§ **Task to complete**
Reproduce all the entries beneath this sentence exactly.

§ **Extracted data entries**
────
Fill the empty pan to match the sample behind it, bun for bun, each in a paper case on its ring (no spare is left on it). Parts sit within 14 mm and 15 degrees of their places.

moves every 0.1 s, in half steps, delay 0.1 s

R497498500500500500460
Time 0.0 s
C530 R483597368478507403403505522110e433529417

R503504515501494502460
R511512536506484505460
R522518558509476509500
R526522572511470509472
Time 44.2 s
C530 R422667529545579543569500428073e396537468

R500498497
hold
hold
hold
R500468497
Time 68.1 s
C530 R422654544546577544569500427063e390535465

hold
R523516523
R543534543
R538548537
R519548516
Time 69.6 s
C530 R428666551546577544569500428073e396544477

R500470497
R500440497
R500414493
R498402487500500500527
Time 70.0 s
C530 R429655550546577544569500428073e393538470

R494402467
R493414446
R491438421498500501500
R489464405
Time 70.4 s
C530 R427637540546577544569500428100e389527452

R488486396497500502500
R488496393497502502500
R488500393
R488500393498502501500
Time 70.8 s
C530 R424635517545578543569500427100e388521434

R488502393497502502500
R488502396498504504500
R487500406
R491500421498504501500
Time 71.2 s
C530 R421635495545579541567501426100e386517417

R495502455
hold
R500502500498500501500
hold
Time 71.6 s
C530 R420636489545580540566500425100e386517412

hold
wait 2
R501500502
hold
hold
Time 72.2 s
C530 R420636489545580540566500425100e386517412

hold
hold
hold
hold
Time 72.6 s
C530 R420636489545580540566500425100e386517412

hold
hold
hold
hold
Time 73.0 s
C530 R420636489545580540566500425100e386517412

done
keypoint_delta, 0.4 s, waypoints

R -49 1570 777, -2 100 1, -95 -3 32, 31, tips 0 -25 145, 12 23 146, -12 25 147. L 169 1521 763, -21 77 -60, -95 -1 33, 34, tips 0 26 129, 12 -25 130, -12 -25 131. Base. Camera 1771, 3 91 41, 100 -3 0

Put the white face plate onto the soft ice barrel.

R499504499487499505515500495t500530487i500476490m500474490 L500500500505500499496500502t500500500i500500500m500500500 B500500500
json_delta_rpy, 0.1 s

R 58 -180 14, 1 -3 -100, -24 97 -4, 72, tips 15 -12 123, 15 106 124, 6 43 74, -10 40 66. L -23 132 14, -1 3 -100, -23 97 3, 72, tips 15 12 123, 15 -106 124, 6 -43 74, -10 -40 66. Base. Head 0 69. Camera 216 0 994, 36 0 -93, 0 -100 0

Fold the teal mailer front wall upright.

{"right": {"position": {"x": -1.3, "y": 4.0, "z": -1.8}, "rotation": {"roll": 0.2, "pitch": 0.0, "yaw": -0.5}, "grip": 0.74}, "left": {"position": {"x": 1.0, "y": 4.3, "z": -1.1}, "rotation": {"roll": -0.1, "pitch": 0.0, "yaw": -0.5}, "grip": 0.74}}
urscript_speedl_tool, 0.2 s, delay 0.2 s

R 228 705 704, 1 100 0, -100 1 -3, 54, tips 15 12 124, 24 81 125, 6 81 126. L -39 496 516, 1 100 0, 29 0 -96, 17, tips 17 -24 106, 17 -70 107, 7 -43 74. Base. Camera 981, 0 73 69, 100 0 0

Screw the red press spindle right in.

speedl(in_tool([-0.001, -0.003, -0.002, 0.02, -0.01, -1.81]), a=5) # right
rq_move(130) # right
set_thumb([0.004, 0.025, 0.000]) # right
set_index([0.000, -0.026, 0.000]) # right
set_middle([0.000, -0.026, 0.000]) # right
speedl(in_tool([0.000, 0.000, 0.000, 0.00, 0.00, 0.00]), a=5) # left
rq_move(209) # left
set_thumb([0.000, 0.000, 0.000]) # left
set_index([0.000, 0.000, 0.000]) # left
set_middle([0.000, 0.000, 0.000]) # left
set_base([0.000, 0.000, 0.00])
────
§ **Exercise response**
Fill the empty pan to match the sample behind it, bun for bun, each in a paper case on its ring (no spare is left on it). Parts sit within 14 mm and 15 degrees of their places.

moves every 0.1 s, in half steps, delay 0.1 s

R497498500500500500460
Time 0.0 s
C530 R483597368478507403403505522110e433529417

R503504515501494502460
R511512536506484505460
R522518558509476509500
R526522572511470509472
Time 44.2 s
C530 R422667529545579543569500428073e396537468

R500498497
hold
hold
hold
R500468497
Time 68.1 s
C530 R422654544546577544569500427063e390535465

hold
R523516523
R543534543
R538548537
R519548516
Time 69.6 s
C530 R428666551546577544569500428073e396544477

R500470497
R500440497
R500414493
R498402487500500500527
Time 70.0 s
C530 R429655550546577544569500428073e393538470

R494402467
R493414446
R491438421498500501500
R489464405
Time 70.4 s
C530 R427637540546577544569500428100e389527452

R488486396497500502500
R488496393497502502500
R488500393
R488500393498502501500
Time 70.8 s
C530 R424635517545578543569500427100e388521434

R488502393497502502500
R488502396498504504500
R487500406
R491500421498504501500
Time 71.2 s
C530 R421635495545579541567501426100e386517417

R495502455
hold
R500502500498500501500
hold
Time 71.6 s
C530 R420636489545580540566500425100e386517412

hold
wait 2
R501500502
hold
hold
Time 72.2 s
C530 R420636489545580540566500425100e386517412

hold
hold
hold
hold
Time 72.6 s
C530 R420636489545580540566500425100e386517412

hold
hold
hold
hold
Time 73.0 s
C530 R420636489545580540566500425100e386517412

done
keypoint_delta, 0.4 s, waypoints

R -49 1570 777, -2 100 1, -95 -3 32, 31, tips 0 -25 145, 12 23 146, -12 25 147. L 169 1521 763, -21 77 -60, -95 -1 33, 34, tips 0 26 129, 12 -25 130, -12 -25 131. Base. Camera 1771, 3 91 41, 100 -3 0

Put the white face plate onto the soft ice barrel.

R499504499487499505515500495t500530487i500476490m500474490 L500500500505500499496500502t500500500i500500500m500500500 B500500500
json_delta_rpy, 0.1 s

R 58 -180 14, 1 -3 -100, -24 97 -4, 72, tips 15 -12 123, 15 106 124, 6 43 74, -10 40 66. L -23 132 14, -1 3 -100, -23 97 3, 72, tips 15 12 123, 15 -106 124, 6 -43 74, -10 -40 66. Base. Head 0 69. Camera 216 0 994, 36 0 -93, 0 -100 0

Fold the teal mailer front wall upright.

{"right": {"position": {"x": -1.3, "y": 4.0, "z": -1.8}, "rotation": {"roll": 0.2, "pitch": 0.0, "yaw": -0.5}, "grip": 0.74}, "left": {"position": {"x": 1.0, "y": 4.3, "z": -1.1}, "rotation": {"roll": -0.1, "pitch": 0.0, "yaw": -0.5}, "grip": 0.74}}
urscript_speedl_tool, 0.2 s, delay 0.2 s

R 228 705 704, 1 100 0, -100 1 -3, 54, tips 15 12 124, 24 81 125, 6 81 126. L -39 496 516, 1 100 0, 29 0 -96, 17, tips 17 -24 106, 17 -70 107, 7 -43 74. Base. Camera 981, 0 73 69, 100 0 0

Screw the red press spindle right in.

speedl(in_tool([-0.001, -0.003, -0.002, 0.02, -0.01, -1.81]), a=5) # right
rq_move(130) # right
set_thumb([0.004, 0.025, 0.000]) # right
set_index([0.000, -0.026, 0.000]) # right
set_middle([0.000, -0.026, 0.000]) # right
speedl(in_tool([0.000, 0.000, 0.000, 0.00, 0.00, 0.00]), a=5) # left
rq_move(209) # left
set_thumb([0.000, 0.000, 0.000]) # left
set_index([0.000, 0.000, 0.000]) # left
set_middle([0.000, 0.000, 0.000]) # left
set_base([0.000, 0.000, 0.00])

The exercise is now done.